Google AI Studio:google/gemini-2.0-flash-001), matching activity_overview.json.
Example output
{"timestamp": "2026-03-10T13:36:48.250446", "success": true, "model": "Google AI Studio:google/gemini-2.0-flash-001", "duration_seconds": 4.879, "input_tokens": 5316, "output_tokens": 643, "cost_usd": 0.0007888}
{"timestamp": "2026-03-10T13:36:53.554864", "success": true, "model": "Google:google/gemini-2.0-flash-001", "duration_seconds": 5.237, "input_tokens": 8877, "output_tokens": 562, "cost_usd": 0.0011125}
Key files
| File | Role |
|---|---|
worker_plan/worker_plan_internal/llm_util/usage_metrics.py |
Core module: set_usage_metrics_path(), record_usage_metric() |
worker_plan/worker_plan_internal/llm_util/track_activity.py |
Records successful calls via _record_file_usage_metric() |
worker_plan/worker_plan_internal/llm_util/llm_executor.py |
Records failed calls only |
worker_plan/worker_plan_internal/plan/run_plan_pipeline.py |
Sets/clears metrics path around pipeline execution |
worker_plan/worker_plan_api/filenames.py |
USAGE_METRICS_JSONL constant |
Resolved open questions
- Ollama field mapping: Handled by
extract_token_count()andTrackActivity._extract_token_usage()which already support multiple field name variations. - Thread safety: JSONL append-per-line is safe for concurrent Luigi workers.
- Thinking tokens: Recorded when available (e.g. from OpenRouter reasoning models).
nullfor providers that don't expose them. - Retention on resume: Appended. A resumed run adds only the new calls alongside the restored snapshot's existing metrics.
Follow-up: Error Classification (PR #236)
Raw Python exception strings in the "error" field were verbose and could leak raw model output.

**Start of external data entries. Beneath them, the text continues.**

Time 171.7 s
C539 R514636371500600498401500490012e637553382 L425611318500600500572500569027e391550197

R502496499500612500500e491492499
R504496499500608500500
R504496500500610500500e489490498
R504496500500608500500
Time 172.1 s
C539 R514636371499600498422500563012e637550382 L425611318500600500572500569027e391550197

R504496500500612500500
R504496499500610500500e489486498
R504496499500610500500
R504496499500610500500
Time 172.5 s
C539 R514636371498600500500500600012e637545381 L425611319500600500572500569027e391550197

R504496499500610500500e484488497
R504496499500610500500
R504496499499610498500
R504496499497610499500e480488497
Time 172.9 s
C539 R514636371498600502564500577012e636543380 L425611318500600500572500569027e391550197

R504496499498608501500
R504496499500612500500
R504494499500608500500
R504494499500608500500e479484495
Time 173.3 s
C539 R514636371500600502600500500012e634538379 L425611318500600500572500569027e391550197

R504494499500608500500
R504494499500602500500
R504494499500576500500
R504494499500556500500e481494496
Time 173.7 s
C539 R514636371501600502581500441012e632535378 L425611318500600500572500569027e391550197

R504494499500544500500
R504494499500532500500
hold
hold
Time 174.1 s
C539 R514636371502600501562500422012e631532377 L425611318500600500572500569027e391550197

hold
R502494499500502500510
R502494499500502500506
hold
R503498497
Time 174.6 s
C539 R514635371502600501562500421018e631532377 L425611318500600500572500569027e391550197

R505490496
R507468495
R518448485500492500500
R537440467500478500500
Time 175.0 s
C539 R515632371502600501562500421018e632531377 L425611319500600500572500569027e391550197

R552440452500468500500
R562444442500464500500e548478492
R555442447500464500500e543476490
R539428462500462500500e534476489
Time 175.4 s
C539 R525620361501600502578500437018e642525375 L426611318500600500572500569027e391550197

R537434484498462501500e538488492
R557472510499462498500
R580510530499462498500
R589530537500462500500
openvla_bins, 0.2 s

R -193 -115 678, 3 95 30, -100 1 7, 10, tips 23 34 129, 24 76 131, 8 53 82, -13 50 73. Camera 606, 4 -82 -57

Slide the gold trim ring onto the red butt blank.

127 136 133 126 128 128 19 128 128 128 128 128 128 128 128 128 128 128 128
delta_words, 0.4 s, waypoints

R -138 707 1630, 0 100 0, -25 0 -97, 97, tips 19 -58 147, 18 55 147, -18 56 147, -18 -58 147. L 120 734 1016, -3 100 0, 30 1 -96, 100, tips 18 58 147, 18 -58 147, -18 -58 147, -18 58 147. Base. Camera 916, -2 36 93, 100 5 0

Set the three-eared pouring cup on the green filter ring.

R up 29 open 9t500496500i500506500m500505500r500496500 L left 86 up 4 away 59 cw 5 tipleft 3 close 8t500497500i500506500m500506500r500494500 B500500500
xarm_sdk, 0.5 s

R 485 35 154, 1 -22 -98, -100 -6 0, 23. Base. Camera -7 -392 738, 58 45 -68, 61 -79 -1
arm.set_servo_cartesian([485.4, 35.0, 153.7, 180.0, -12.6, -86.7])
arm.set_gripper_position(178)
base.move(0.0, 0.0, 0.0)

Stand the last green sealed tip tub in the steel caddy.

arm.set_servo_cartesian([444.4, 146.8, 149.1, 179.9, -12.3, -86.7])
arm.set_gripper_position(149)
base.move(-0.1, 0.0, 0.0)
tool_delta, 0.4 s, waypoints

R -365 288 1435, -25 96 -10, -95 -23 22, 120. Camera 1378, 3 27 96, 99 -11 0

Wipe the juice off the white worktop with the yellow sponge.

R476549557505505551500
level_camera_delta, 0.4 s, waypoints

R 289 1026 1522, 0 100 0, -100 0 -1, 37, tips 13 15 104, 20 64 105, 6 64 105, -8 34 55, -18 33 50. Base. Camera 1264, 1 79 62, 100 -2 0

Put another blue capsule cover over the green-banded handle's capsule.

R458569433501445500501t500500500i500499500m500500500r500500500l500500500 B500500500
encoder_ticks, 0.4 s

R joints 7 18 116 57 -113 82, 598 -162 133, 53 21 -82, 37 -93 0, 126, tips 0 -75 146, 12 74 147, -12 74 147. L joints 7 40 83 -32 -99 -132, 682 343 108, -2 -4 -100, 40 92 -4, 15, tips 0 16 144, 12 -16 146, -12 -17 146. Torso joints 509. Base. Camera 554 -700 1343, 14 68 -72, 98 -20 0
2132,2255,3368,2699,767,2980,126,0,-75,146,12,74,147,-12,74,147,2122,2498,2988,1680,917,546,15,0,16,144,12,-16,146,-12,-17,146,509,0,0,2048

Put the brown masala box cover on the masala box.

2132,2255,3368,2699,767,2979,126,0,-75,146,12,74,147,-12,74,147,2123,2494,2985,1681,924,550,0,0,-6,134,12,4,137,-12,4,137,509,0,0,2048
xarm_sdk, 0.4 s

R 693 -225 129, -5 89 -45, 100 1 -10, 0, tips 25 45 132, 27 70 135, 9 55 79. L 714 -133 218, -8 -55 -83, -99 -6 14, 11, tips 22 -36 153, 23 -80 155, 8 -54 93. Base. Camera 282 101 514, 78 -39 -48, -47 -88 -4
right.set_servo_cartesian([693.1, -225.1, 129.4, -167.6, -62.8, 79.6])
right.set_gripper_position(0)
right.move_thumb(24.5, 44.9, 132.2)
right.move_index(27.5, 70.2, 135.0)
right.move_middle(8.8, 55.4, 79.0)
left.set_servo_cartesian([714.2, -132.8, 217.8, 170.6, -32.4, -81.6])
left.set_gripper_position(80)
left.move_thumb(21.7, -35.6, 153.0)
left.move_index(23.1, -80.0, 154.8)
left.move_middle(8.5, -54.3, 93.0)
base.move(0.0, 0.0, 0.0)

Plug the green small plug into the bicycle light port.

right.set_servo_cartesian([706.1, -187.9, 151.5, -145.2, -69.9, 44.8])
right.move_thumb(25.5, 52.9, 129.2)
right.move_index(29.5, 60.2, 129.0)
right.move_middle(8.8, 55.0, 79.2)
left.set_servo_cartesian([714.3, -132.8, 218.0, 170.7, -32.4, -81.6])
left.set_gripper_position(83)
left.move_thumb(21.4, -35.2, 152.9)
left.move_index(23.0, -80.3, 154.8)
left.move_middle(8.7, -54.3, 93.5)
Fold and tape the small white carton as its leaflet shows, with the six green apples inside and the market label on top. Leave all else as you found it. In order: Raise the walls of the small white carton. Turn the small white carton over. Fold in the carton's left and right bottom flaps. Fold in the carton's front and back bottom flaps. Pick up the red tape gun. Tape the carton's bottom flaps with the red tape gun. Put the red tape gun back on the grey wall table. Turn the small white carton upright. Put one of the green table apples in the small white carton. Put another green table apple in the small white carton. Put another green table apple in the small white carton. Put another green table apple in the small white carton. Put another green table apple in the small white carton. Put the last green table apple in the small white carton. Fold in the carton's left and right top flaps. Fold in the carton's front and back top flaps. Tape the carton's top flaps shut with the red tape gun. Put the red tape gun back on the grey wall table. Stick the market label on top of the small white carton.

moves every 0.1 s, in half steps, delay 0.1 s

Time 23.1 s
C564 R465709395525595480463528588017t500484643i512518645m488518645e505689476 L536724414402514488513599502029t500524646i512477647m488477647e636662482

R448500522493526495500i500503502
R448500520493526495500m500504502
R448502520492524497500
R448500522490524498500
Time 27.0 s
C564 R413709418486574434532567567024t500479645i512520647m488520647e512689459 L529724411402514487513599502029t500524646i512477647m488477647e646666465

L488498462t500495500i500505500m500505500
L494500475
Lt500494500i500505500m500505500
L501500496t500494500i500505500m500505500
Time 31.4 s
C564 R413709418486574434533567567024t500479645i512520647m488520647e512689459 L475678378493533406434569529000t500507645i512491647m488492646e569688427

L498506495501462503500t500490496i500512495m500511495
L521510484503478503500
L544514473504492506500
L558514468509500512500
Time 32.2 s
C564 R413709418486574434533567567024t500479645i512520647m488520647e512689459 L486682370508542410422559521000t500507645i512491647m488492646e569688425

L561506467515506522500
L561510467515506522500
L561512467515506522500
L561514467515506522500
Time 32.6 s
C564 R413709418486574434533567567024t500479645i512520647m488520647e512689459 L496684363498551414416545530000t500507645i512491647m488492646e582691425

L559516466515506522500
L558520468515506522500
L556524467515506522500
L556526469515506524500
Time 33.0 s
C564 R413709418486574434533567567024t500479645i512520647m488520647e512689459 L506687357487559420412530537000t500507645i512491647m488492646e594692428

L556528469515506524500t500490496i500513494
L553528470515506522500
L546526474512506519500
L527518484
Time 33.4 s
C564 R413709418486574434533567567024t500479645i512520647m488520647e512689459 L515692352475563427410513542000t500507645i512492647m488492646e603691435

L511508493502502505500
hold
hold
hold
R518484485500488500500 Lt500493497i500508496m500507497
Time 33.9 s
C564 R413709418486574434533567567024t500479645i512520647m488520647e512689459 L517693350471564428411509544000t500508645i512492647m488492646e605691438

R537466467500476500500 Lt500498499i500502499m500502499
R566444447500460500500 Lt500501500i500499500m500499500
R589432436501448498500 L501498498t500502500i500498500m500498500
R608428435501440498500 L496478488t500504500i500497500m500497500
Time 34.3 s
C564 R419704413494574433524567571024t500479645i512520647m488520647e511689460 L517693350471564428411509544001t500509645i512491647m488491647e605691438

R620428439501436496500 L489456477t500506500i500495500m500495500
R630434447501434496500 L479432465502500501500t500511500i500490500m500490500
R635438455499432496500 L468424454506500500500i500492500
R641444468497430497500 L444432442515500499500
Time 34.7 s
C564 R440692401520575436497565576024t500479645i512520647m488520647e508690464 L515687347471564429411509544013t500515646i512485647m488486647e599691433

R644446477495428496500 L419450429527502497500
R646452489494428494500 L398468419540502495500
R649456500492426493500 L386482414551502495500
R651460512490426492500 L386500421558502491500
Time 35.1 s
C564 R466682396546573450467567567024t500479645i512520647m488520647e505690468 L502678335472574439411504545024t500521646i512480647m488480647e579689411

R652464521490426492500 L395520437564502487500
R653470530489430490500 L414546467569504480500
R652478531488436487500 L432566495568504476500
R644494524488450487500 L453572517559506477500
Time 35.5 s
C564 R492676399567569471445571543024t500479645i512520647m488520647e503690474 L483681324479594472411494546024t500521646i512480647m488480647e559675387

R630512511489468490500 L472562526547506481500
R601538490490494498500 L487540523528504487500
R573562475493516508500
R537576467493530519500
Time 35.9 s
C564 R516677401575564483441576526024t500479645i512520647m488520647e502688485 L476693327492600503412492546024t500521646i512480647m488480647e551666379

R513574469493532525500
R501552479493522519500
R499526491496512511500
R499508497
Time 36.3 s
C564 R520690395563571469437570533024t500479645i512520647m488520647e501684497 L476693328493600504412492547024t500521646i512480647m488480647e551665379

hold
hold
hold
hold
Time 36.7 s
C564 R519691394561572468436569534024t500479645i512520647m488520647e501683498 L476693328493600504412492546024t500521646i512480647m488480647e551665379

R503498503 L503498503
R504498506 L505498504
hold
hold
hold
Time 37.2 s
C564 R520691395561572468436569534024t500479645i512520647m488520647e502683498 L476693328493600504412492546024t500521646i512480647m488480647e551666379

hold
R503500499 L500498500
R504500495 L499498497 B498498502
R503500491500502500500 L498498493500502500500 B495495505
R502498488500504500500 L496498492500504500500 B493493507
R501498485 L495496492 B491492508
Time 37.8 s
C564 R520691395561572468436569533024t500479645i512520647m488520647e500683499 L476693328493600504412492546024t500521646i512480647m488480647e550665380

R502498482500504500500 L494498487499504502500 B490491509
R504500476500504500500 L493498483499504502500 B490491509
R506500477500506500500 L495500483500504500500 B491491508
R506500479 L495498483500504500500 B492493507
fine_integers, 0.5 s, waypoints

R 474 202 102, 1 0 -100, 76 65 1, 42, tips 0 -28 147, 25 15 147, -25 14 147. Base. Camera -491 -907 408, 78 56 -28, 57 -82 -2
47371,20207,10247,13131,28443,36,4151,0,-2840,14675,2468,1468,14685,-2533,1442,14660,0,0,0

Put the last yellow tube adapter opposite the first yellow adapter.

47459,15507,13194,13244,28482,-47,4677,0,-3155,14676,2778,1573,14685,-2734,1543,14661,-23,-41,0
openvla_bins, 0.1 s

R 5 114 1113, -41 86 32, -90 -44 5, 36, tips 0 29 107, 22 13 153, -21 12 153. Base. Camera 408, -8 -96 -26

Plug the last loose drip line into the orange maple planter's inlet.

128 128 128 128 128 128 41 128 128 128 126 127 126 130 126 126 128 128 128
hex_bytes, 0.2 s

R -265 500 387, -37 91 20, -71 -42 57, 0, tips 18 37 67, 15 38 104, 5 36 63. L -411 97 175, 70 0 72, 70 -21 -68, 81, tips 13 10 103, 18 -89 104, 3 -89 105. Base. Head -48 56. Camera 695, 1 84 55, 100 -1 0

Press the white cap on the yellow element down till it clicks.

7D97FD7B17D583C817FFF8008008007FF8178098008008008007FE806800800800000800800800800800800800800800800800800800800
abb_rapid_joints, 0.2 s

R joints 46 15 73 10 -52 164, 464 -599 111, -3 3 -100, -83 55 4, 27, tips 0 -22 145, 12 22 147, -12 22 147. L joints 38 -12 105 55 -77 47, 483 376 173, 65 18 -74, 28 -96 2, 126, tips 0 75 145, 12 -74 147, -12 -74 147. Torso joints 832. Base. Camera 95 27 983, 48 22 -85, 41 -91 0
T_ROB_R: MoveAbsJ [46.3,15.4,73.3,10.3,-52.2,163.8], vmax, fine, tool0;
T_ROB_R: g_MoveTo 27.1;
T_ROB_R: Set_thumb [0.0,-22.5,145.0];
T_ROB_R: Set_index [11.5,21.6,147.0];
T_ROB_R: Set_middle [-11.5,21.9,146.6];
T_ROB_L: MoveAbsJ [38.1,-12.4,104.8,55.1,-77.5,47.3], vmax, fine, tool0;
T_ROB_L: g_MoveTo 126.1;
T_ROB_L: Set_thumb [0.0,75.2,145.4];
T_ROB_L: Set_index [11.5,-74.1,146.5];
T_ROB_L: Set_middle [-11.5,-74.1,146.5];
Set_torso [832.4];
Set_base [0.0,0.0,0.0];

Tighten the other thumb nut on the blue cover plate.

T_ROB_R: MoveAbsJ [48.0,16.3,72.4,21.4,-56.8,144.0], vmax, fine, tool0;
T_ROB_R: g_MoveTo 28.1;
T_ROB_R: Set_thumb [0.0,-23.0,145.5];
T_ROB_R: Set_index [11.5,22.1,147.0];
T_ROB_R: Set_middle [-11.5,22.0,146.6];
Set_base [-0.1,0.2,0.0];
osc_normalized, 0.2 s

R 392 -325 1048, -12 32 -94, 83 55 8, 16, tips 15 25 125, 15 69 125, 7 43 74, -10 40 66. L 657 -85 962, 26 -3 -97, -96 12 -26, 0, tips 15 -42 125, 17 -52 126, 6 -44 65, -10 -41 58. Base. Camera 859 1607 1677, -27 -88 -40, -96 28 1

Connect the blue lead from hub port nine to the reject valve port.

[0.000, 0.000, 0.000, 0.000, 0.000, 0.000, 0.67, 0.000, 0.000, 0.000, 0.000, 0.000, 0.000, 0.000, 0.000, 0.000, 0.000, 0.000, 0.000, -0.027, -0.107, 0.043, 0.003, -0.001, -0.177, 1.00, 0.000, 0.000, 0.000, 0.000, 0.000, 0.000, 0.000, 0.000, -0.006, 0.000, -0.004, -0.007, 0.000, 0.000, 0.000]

PR #236 added classify_error() to replace them with short category labels:
| Category | Matches on |
|---|---|
invalid_json |
"json", "validation error", "pydantic" |
timeout |
"timeout", "timed out" |
empty_response |
"empty", "none", "no response" |
connection_error |
"connection", "connect", "dns", "network" |
rate_limit |
"rate limit", "429", "too many requests" |
auth_error |
"auth", "401", "403", "unauthorized", "forbidden" |
server_error |
"500", "502", "503", "504", "server error", "internal server" |
model_not_found |
"model not found", "not found", "404" |
unknown |
fallback — raw message preserved in error_detail (truncated to 200 chars) |
Follow-up: Error Traceability (PR #237)
All 38 call sites that raised ValueError("LLM chat interaction failed.") were converted to
LLMChatError (see proposal 113). This:
- Preserves the root cause in
str(LLMChatError), soclassify_error()categorizes correctly (previously all were"unknown"). - Adds
error_id(12-char UUID) to both log output and the JSONL row, enabling cross-referencing.
Example failure row after both PRs:
{"timestamp": "2026-03-10T19:50:18.821350", "success": false, "model": "openrouter-gemini-2.0-flash-001", "duration_seconds": 5.391, "error": "invalid_json", "error_id": "4c2a64973bcd"}
A user can grep 4c2a64973bcd in the logs to find the full traceback.